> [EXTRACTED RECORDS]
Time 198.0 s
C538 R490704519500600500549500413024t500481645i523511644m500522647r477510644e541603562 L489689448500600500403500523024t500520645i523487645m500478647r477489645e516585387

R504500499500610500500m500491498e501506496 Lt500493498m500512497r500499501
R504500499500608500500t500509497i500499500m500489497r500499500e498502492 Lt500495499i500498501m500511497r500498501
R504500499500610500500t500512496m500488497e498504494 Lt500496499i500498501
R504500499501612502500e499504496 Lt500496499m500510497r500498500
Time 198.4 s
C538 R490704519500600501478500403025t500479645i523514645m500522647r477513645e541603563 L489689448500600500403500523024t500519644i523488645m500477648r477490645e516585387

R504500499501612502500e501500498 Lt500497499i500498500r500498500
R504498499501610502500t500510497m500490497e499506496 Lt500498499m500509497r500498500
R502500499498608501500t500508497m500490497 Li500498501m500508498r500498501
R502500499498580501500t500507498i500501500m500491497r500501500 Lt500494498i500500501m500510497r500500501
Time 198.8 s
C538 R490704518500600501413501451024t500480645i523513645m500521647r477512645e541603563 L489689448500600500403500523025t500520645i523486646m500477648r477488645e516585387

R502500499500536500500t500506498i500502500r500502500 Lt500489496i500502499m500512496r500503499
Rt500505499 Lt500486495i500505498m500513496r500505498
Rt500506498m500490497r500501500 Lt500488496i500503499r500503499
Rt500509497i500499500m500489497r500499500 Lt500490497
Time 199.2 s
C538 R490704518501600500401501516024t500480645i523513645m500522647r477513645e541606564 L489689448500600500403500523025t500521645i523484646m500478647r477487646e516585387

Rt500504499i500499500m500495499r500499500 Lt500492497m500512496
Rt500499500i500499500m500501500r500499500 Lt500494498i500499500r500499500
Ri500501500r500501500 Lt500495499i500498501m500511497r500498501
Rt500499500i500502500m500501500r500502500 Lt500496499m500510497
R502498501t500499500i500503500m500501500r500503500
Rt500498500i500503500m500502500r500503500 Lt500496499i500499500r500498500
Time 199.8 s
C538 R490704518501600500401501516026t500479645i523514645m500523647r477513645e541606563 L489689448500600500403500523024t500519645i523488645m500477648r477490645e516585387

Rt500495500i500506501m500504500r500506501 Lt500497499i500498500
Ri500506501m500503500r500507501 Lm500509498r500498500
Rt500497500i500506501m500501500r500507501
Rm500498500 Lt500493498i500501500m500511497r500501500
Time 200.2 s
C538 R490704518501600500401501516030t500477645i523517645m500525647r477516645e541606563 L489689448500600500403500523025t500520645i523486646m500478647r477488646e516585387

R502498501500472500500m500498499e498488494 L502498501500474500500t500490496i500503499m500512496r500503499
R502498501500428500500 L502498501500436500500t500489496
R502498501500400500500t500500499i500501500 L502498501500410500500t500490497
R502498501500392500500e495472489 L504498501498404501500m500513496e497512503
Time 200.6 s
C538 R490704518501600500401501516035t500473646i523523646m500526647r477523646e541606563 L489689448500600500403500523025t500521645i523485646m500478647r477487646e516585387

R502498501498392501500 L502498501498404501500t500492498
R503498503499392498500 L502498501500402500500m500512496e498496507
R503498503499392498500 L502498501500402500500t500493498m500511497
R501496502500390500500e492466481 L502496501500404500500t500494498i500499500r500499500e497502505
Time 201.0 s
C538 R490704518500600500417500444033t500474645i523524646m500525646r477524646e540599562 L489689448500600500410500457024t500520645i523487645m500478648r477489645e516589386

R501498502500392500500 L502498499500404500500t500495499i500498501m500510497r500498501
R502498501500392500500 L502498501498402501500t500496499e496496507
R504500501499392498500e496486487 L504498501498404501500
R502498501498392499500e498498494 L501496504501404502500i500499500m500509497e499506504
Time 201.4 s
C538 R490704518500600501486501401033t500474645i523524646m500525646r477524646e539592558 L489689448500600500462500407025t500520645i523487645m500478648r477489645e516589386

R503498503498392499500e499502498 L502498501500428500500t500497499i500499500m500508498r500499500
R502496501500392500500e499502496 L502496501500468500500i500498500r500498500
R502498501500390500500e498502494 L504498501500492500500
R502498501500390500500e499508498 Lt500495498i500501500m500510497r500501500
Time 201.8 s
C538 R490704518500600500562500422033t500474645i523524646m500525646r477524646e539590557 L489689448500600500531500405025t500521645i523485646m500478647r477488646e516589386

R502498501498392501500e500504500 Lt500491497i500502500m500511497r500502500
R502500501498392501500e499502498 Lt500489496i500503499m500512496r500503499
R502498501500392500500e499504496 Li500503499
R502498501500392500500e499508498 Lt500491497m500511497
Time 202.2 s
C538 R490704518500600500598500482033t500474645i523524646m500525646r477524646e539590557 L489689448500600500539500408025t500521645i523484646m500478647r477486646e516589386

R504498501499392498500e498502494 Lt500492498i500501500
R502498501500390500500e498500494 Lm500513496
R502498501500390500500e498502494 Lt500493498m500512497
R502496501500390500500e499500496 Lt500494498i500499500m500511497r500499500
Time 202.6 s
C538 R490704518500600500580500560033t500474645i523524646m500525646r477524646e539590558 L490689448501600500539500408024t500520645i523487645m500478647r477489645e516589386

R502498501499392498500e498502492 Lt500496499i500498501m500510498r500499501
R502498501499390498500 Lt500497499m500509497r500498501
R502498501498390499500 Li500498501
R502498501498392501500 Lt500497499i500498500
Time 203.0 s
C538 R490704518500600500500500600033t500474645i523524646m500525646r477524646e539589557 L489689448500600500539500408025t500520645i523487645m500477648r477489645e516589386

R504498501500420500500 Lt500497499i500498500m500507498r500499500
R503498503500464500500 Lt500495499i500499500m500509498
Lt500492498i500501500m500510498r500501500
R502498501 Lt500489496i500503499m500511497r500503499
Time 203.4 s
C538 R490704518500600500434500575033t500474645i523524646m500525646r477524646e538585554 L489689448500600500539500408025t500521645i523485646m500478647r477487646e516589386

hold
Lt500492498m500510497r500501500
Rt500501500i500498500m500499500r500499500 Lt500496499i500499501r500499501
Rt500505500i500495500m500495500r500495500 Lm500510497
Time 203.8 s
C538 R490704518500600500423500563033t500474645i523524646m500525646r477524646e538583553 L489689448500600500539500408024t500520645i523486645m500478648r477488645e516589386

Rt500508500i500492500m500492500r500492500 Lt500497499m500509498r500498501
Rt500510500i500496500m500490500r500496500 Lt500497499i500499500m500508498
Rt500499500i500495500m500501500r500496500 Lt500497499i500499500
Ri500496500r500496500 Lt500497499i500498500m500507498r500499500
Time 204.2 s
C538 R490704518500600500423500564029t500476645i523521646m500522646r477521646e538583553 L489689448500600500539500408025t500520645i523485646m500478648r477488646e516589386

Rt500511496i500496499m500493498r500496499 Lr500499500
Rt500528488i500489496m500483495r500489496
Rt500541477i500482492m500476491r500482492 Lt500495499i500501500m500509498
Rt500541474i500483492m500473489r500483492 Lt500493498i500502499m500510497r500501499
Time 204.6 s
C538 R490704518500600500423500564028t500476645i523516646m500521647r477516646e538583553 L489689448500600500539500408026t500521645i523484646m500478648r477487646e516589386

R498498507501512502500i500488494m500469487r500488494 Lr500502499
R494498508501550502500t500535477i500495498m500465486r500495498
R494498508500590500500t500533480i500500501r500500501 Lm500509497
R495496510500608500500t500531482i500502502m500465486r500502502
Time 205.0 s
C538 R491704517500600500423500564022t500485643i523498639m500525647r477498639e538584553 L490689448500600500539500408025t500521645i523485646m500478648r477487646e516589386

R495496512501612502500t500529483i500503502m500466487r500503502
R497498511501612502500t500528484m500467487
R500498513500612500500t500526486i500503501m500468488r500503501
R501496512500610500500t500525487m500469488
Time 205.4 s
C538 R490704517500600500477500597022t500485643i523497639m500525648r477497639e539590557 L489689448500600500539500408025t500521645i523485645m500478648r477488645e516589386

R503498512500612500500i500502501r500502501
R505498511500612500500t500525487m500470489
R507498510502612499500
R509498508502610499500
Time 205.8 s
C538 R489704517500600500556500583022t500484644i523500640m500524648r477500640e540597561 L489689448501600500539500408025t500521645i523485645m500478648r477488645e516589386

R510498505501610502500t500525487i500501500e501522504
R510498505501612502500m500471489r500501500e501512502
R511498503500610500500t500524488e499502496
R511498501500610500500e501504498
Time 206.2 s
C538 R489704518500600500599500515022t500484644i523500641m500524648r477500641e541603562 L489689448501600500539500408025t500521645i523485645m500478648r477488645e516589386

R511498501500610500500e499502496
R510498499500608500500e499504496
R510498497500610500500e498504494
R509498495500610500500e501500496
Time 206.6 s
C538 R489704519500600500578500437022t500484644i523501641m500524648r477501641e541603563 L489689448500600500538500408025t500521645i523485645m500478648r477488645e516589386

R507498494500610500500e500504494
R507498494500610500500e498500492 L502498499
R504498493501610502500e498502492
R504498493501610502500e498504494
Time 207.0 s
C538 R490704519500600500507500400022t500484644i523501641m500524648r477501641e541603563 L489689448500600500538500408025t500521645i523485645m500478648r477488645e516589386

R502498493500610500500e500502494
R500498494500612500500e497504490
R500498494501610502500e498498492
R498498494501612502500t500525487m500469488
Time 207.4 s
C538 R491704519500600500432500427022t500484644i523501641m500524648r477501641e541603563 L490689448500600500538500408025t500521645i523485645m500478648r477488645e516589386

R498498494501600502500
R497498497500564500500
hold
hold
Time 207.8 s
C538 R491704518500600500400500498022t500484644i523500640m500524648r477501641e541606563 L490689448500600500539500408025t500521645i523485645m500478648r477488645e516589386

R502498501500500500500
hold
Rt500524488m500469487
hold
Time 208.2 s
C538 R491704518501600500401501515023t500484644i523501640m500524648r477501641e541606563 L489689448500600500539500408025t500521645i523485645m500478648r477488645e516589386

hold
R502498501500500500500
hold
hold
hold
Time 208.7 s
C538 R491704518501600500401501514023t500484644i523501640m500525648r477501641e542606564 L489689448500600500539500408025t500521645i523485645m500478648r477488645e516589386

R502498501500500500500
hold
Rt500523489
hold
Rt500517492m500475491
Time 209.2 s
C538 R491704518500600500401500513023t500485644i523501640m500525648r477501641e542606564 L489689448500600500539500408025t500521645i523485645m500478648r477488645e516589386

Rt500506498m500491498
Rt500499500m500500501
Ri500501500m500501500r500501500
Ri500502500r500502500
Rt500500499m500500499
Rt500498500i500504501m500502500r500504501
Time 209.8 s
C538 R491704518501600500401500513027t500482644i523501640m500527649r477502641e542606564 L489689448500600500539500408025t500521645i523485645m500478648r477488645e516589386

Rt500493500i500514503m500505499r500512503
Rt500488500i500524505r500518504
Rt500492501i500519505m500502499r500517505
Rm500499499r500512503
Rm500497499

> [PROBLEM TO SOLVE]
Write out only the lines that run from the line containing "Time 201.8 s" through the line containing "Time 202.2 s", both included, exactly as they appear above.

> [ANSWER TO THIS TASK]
Time 201.8 s
C538 R490704518500600500562500422033t500474645i523524646m500525646r477524646e539590557 L489689448500600500531500405025t500521645i523485646m500478647r477488646e516589386

R502498501498392501500e500504500 Lt500491497i500502500m500511497r500502500
R502500501498392501500e499502498 Lt500489496i500503499m500512496r500503499
R502498501500392500500e499504496 Li500503499
R502498501500392500500e499508498 Lt500491497m500511497
Time 202.2 s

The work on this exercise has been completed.